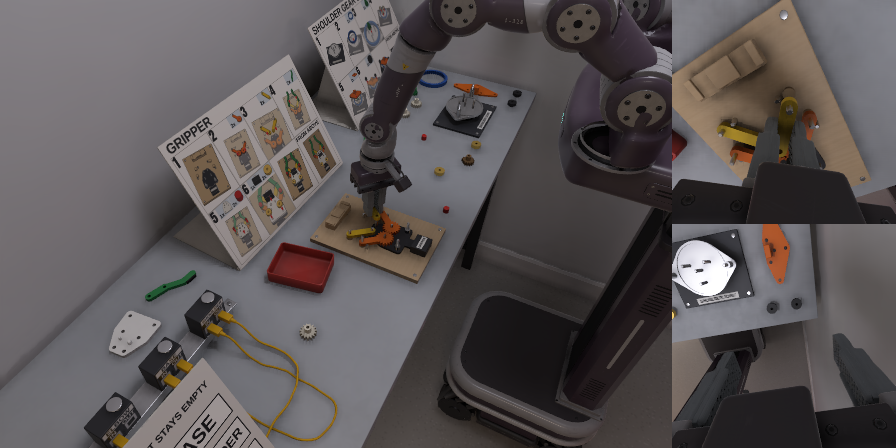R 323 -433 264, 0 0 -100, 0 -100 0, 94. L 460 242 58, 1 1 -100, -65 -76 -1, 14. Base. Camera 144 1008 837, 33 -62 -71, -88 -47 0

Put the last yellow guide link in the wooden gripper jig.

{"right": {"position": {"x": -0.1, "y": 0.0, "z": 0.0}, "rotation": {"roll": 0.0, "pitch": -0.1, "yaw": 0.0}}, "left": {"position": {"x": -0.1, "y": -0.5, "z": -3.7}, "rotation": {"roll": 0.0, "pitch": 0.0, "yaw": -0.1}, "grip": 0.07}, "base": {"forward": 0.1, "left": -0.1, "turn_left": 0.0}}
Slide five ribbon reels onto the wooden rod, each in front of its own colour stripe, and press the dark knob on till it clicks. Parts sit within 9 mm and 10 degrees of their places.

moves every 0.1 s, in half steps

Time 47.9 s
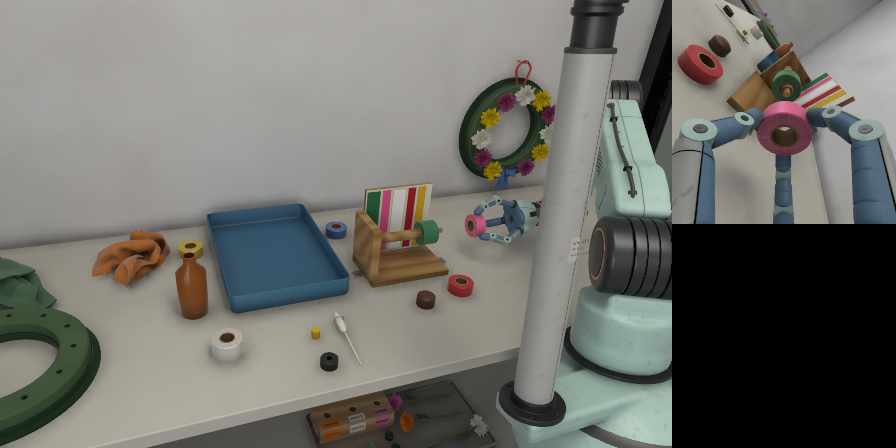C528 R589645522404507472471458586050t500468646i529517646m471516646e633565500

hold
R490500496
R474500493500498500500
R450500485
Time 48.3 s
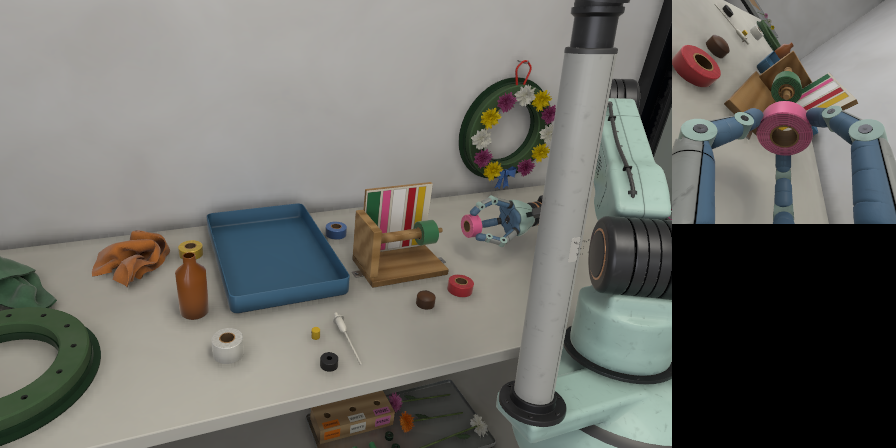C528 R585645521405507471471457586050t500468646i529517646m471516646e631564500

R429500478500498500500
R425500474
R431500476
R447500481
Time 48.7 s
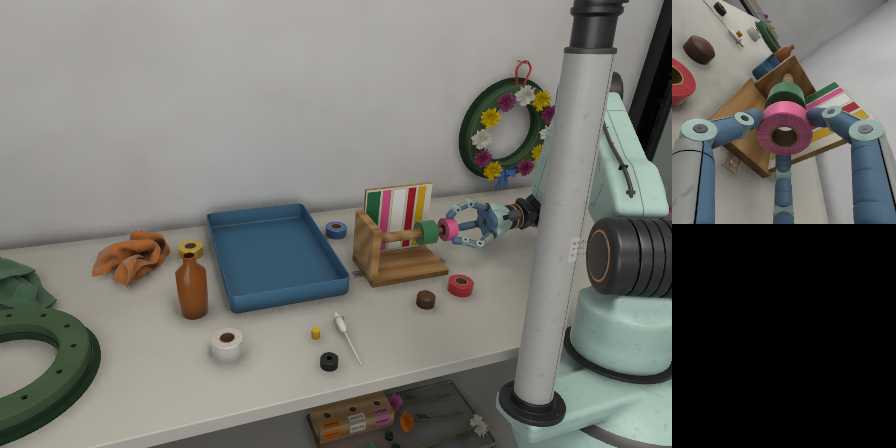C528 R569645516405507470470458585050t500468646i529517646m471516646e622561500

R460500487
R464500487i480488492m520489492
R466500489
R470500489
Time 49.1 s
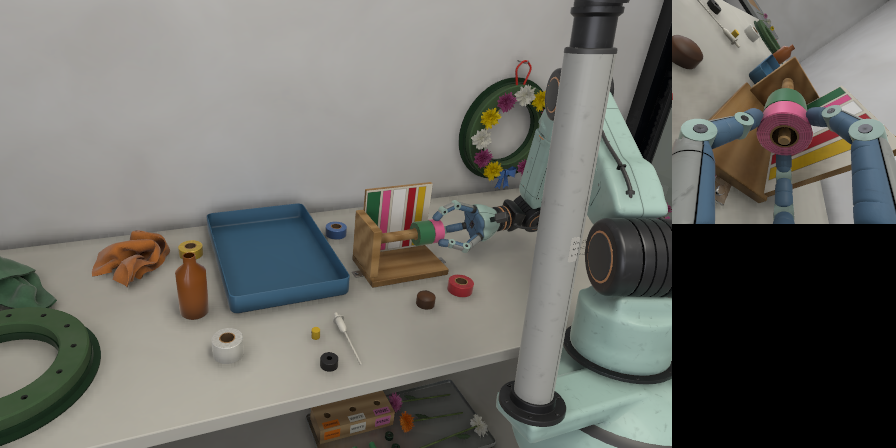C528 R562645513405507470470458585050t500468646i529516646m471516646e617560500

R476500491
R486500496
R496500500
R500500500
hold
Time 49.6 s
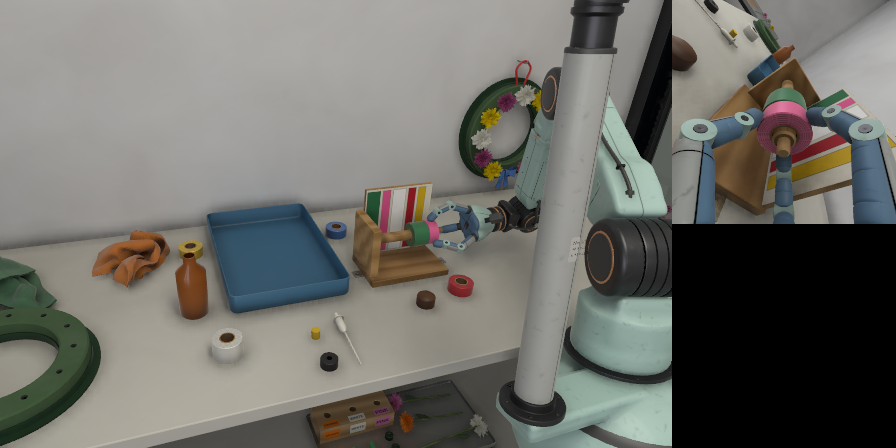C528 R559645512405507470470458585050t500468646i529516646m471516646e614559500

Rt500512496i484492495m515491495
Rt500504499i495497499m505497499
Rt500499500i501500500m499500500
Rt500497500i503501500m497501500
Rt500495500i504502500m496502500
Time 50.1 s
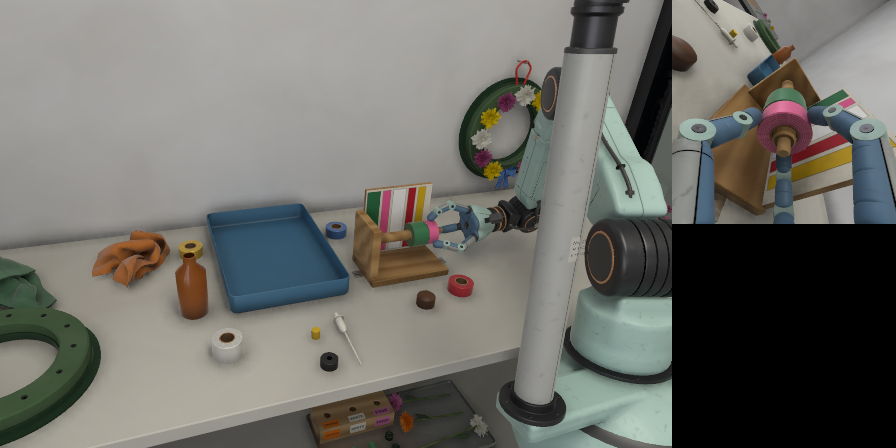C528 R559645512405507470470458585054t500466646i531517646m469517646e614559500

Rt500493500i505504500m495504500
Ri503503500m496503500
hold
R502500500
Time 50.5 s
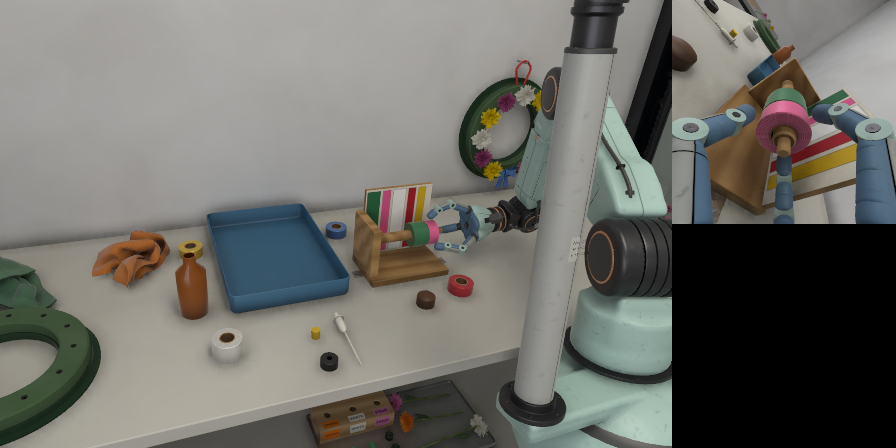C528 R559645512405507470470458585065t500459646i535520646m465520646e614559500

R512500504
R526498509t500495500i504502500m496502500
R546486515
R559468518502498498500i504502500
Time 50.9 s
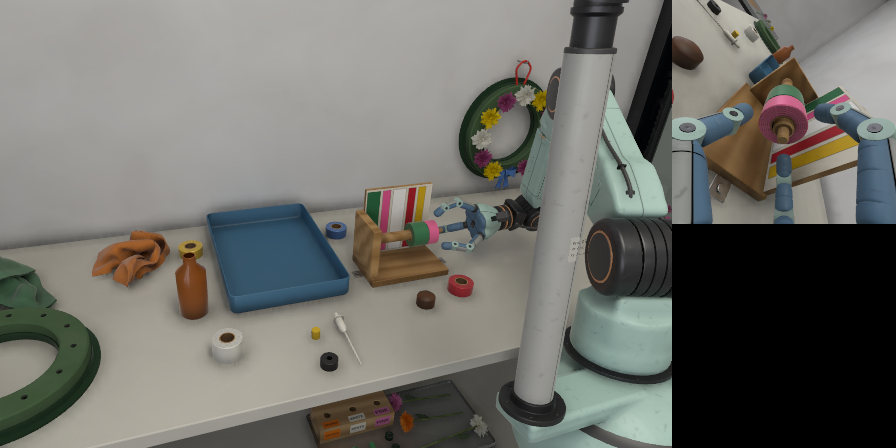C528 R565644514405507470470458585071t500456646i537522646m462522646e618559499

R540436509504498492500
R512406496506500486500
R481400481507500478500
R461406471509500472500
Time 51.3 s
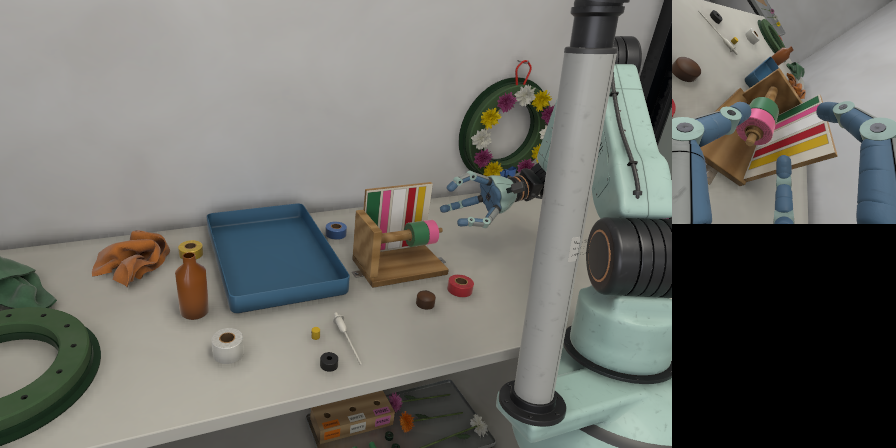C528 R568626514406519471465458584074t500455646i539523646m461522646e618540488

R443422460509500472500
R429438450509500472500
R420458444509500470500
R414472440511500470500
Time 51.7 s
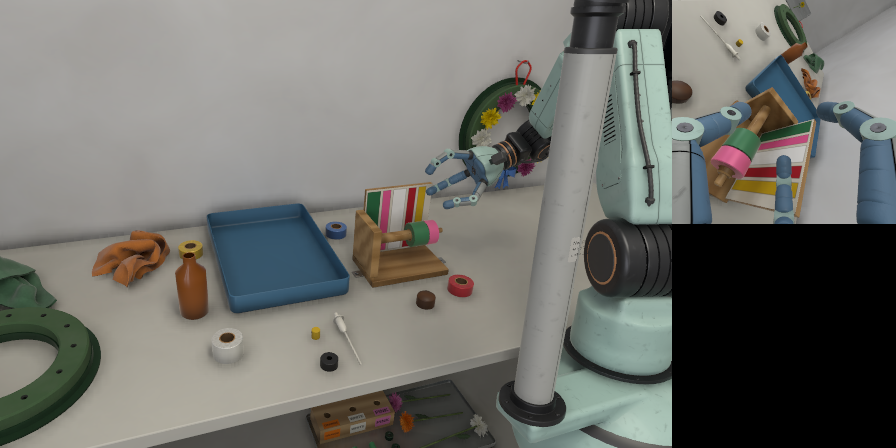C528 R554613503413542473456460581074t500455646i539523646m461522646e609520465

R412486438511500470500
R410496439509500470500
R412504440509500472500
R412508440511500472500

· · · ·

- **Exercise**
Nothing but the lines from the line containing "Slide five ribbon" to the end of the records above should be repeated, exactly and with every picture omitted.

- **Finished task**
Slide five ribbon reels onto the wooden rod, each in front of its own colour stripe, and press the dark knob on till it clicks. Parts sit within 9 mm and 10 degrees of their places.

moves every 0.1 s, in half steps

Time 47.9 s
C528 R589645522404507472471458586050t500468646i529517646m471516646e633565500

hold
R490500496
R474500493500498500500
R450500485
Time 48.3 s
C528 R585645521405507471471457586050t500468646i529517646m471516646e631564500

R429500478500498500500
R425500474
R431500476
R447500481
Time 48.7 s
C528 R569645516405507470470458585050t500468646i529517646m471516646e622561500

R460500487
R464500487i480488492m520489492
R466500489
R470500489
Time 49.1 s
C528 R562645513405507470470458585050t500468646i529516646m471516646e617560500

R476500491
R486500496
R496500500
R500500500
hold
Time 49.6 s
C528 R559645512405507470470458585050t500468646i529516646m471516646e614559500

Rt500512496i484492495m515491495
Rt500504499i495497499m505497499
Rt500499500i501500500m499500500
Rt500497500i503501500m497501500
Rt500495500i504502500m496502500
Time 50.1 s
C528 R559645512405507470470458585054t500466646i531517646m469517646e614559500

Rt500493500i505504500m495504500
Ri503503500m496503500
hold
R502500500
Time 50.5 s
C528 R559645512405507470470458585065t500459646i535520646m465520646e614559500

R512500504
R526498509t500495500i504502500m496502500
R546486515
R559468518502498498500i504502500
Time 50.9 s
C528 R565644514405507470470458585071t500456646i537522646m462522646e618559499

R540436509504498492500
R512406496506500486500
R481400481507500478500
R461406471509500472500
Time 51.3 s
C528 R568626514406519471465458584074t500455646i539523646m461522646e618540488

R443422460509500472500
R429438450509500472500
R420458444509500470500
R414472440511500470500
Time 51.7 s
C528 R554613503413542473456460581074t500455646i539523646m461522646e609520465

R412486438511500470500
R410496439509500470500
R412504440509500472500
R412508440511500472500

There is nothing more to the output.